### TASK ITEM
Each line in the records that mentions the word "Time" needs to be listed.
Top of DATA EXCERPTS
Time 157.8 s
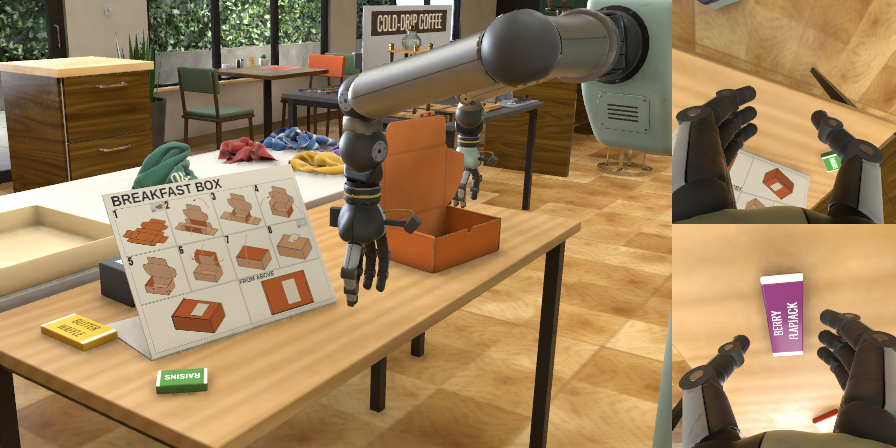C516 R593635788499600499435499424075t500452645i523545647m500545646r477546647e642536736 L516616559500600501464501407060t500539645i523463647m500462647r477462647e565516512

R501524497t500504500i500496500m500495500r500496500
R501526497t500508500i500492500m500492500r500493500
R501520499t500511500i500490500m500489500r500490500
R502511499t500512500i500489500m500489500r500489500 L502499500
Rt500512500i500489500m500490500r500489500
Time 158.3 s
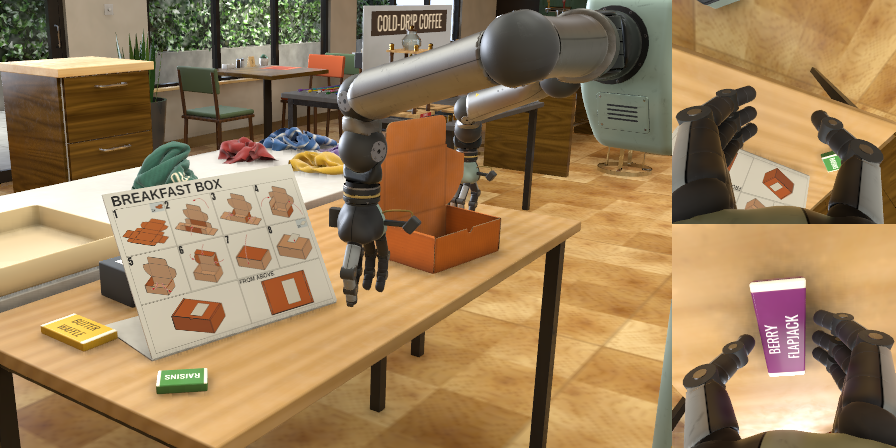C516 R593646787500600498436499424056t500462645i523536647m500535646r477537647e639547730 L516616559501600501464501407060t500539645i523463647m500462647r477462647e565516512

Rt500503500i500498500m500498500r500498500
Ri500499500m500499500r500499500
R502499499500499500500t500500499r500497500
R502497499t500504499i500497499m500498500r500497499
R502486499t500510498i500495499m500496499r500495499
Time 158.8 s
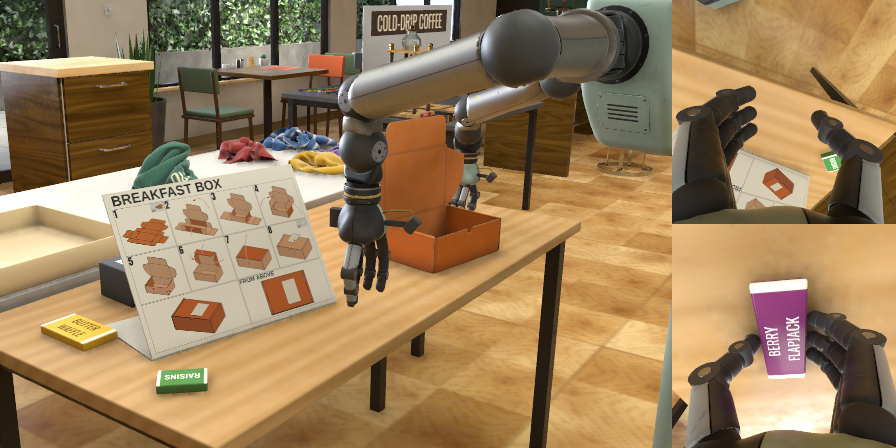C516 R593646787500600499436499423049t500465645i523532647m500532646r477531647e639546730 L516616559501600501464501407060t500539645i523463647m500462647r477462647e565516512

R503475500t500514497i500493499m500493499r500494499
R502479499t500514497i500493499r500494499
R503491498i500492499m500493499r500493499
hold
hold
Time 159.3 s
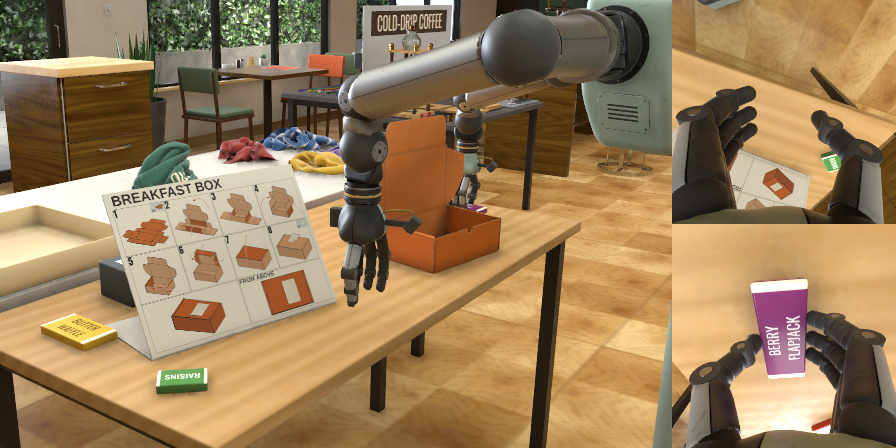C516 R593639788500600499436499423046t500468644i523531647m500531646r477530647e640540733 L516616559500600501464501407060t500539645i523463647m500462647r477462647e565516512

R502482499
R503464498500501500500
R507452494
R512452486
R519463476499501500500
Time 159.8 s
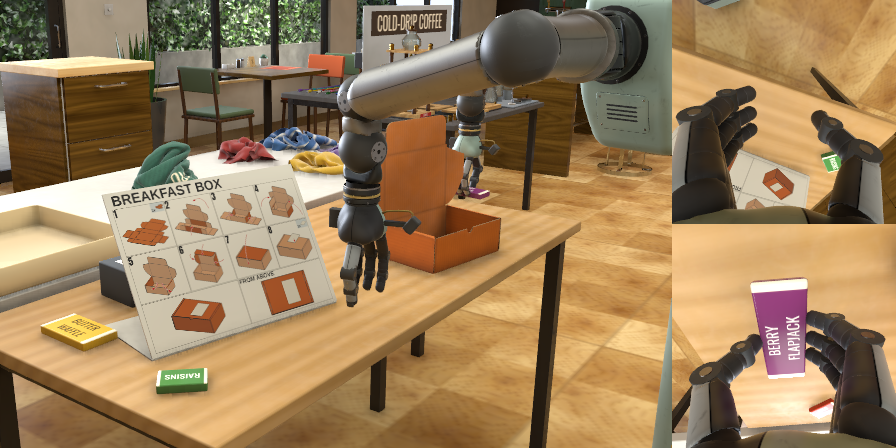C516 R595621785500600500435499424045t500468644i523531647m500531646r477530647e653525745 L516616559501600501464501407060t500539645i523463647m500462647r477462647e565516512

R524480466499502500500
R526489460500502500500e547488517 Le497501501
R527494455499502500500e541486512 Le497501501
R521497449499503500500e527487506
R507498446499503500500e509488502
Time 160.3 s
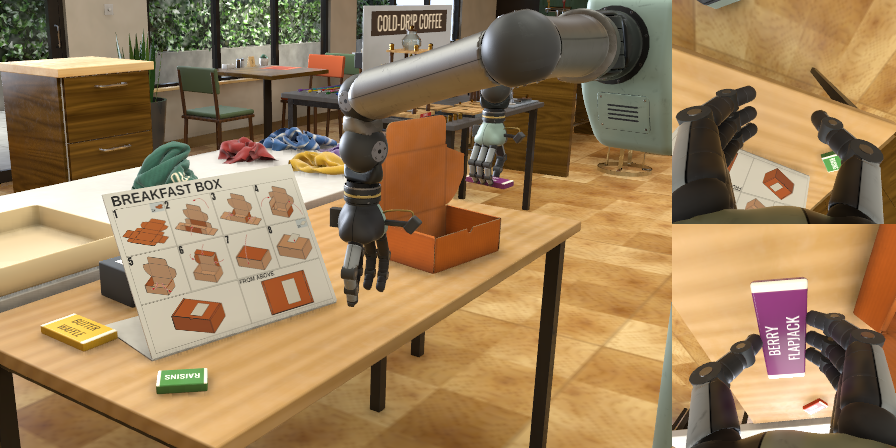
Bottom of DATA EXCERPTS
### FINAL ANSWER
Time 157.8 s
Time 158.3 s
Time 158.8 s
Time 159.3 s
Time 159.8 s
Time 160.3 s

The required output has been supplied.